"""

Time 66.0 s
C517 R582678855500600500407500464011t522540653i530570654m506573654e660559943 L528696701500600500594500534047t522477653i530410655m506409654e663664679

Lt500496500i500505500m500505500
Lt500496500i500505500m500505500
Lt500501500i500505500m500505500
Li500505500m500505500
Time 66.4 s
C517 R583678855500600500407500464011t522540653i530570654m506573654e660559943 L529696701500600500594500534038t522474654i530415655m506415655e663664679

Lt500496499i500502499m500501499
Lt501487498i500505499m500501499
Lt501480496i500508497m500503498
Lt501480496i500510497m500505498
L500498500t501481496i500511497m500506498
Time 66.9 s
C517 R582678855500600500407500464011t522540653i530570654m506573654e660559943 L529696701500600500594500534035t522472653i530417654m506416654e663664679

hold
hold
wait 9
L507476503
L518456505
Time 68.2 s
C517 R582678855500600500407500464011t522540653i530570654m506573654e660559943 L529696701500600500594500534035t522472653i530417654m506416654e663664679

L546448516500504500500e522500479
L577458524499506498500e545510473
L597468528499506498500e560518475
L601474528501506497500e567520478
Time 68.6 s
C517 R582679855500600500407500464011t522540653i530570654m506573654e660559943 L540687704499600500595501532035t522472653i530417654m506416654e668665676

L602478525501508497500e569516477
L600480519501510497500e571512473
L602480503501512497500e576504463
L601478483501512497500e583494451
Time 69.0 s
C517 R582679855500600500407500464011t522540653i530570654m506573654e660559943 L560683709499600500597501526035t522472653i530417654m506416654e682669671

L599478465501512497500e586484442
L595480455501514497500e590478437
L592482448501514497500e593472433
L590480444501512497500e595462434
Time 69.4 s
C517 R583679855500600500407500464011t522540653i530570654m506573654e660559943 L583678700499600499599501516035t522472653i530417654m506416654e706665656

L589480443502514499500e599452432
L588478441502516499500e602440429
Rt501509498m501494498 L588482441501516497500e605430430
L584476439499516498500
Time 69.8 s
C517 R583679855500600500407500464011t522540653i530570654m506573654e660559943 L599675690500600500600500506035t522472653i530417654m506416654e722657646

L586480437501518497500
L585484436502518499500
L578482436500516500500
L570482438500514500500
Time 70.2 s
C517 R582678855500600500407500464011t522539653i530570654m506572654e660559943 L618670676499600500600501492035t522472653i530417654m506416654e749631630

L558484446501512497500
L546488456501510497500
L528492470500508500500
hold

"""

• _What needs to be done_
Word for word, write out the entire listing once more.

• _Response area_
Time 66.0 s
C517 R582678855500600500407500464011t522540653i530570654m506573654e660559943 L528696701500600500594500534047t522477653i530410655m506409654e663664679

Lt500496500i500505500m500505500
Lt500496500i500505500m500505500
Lt500501500i500505500m500505500
Li500505500m500505500
Time 66.4 s
C517 R583678855500600500407500464011t522540653i530570654m506573654e660559943 L529696701500600500594500534038t522474654i530415655m506415655e663664679

Lt500496499i500502499m500501499
Lt501487498i500505499m500501499
Lt501480496i500508497m500503498
Lt501480496i500510497m500505498
L500498500t501481496i500511497m500506498
Time 66.9 s
C517 R582678855500600500407500464011t522540653i530570654m506573654e660559943 L529696701500600500594500534035t522472653i530417654m506416654e663664679

hold
hold
wait 9
L507476503
L518456505
Time 68.2 s
C517 R582678855500600500407500464011t522540653i530570654m506573654e660559943 L529696701500600500594500534035t522472653i530417654m506416654e663664679

L546448516500504500500e522500479
L577458524499506498500e545510473
L597468528499506498500e560518475
L601474528501506497500e567520478
Time 68.6 s
C517 R582679855500600500407500464011t522540653i530570654m506573654e660559943 L540687704499600500595501532035t522472653i530417654m506416654e668665676

L602478525501508497500e569516477
L600480519501510497500e571512473
L602480503501512497500e576504463
L601478483501512497500e583494451
Time 69.0 s
C517 R582679855500600500407500464011t522540653i530570654m506573654e660559943 L560683709499600500597501526035t522472653i530417654m506416654e682669671

L599478465501512497500e586484442
L595480455501514497500e590478437
L592482448501514497500e593472433
L590480444501512497500e595462434
Time 69.4 s
C517 R583679855500600500407500464011t522540653i530570654m506573654e660559943 L583678700499600499599501516035t522472653i530417654m506416654e706665656

L589480443502514499500e599452432
L588478441502516499500e602440429
Rt501509498m501494498 L588482441501516497500e605430430
L584476439499516498500
Time 69.8 s
C517 R583679855500600500407500464011t522540653i530570654m506573654e660559943 L599675690500600500600500506035t522472653i530417654m506416654e722657646

L586480437501518497500
L585484436502518499500
L578482436500516500500
L570482438500514500500
Time 70.2 s
C517 R582678855500600500407500464011t522539653i530570654m506572654e660559943 L618670676499600500600501492035t522472653i530417654m506416654e749631630

L558484446501512497500
L546488456501510497500
L528492470500508500500
hold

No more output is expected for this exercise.